Heath’s editor, Margaret Bushby, writing in The Guardian, notes a similar conflicting milieu in the autobiographical Shadows Round the Moon (1990), in its being “a portrait of a society in transition as well as of [Heath’s] own extended family – his widowed mother, a music teacher, struggling to bring up her children; his grandfather, holding sway over a large household; his admired elder brother, Sonny, later to suffer a mental breakdown; the friends, neighbours, and fascinating visitors…” In Heath’s recollection, “Guyanese society was full of secrets and secret places, backyards where mistresses were kept, enclosed staircases above which flourished brothels in which voices were never raised, illegitimate births that haunted people for a lifetime, thefts that established a dynasty of respectable ownership, twins of startlingly contrasting colours, turrets in the roofs of mansions constructed as look-outs for ships from across the ocean, but used as prisons for stricken relatives.”

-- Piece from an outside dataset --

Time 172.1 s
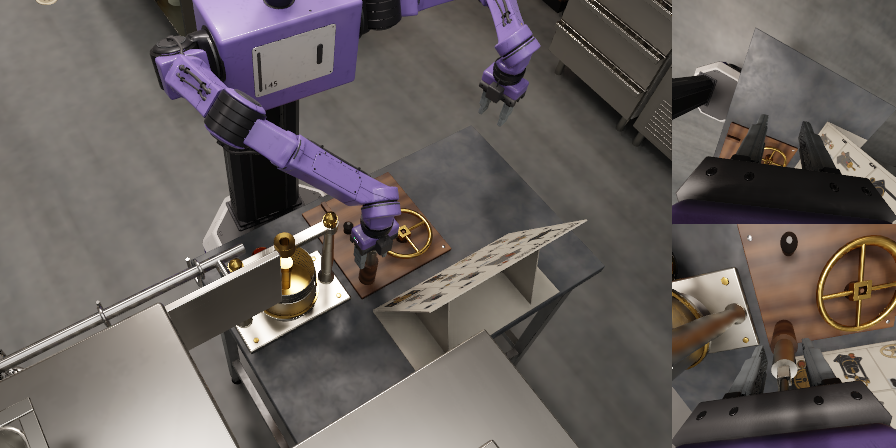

He was an eminent and notable post-colonial writer in the Caribbean. However, Bushby notes Heath’s humility, saying, “That his name was perhaps not as familiar outside literary circles as it deserved (he was always well-respected by other authors: Salman Rushdie called him ‘a beautiful writer’, and to Edward Blishen he was ‘simply one of the most astonishingly good novelists of our time’) may be because [Heath] was not one to parade details of his personal life in public, believing that his work should speak for itself. As he explained in Art and Experience, his 1983 Edgar Mittelholzer memorial lecture, delivered in Georgetown: ‘The price the artist pays for his egotism is a high one. On one level egotism obliges him to create, while the same egotism threatens to destroy him. Success not only goes to his head, it remains there, creating demands he cannot hope to satisfy. I am acutely aware of all this and therefore try to shun gratuitous publicity.’”
Heath published A Man Come Home (1974), The Murderer (1978), the Armstrong trilogy From the Heat of the Day (1979), One Generation (1980) and Genetha (1981); Kwaku; or, the Man Who Could Not Keep His Mouth Shut (1982), Orealla (1984), The Shadow Bride (1988), The Ministry of Hope (1997), his memoir, Shadows Round the Moon: Caribbean Memoirs (1990), along with short stories, drama, and lectures on art and history. He received the Guyana Theatre Guild Award (1972); The Guardian Fiction Prize for The Murderer (1978); the Guyana Prize for Literature (1989), and was shortlisted for the Booker Prize in 1991 for his The Shadow Bride. Heath suffered from Parkinson’s disease, and died on May 14, 2008.
Sources for this exploration: The Guardian; Caribbean Beat; Wikipedia; Routledge Encyclopedia of Post-Colonial Literatures in English, Second Edition; and Fifty Caribbean Writers: A Bio-bibliographical Critical Sourcebook.